Prior authorization is the main strategy used to ensure that oncologists are using the right treatment, but it might not work very well.
Payers are “trying to figure out how they can apply their current tools — the things that are used in other categories — and that’s creating some trouble,” says Kirk McConnell, a Zitter analyst. “To a certain extent, they’re trying to nail a square peg into a round hole.”
Although health plans report aggressive enforcement of prior authorization for specialty categories — most notably human growth hormones — enforcement is relatively weak for both oral cancer therapies and intravenous cancer treatments. A majority of health plans reported that fewer than 5 percent of PA requests are denied.
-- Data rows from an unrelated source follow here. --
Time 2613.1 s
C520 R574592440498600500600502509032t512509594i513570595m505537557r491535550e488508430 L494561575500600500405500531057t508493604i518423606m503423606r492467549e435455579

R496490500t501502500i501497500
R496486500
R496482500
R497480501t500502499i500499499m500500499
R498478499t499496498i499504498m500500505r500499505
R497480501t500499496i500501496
The second most widely used management strategy — patient cost-sharing — may be maxed out, Dautel says. Both plans and oncologists said that copayments above $100 can prompt patients to look for alternative treatments. Nearly 30 percent of oncologists surveyed said more than 20 percent of patients forego treatment because of cost-sharing requirements. “This is a tool that we have pushed as far as we can,” Dautel says.
Ironically, as their revenue has declined, oncologists have become more aggressive in collecting copayments.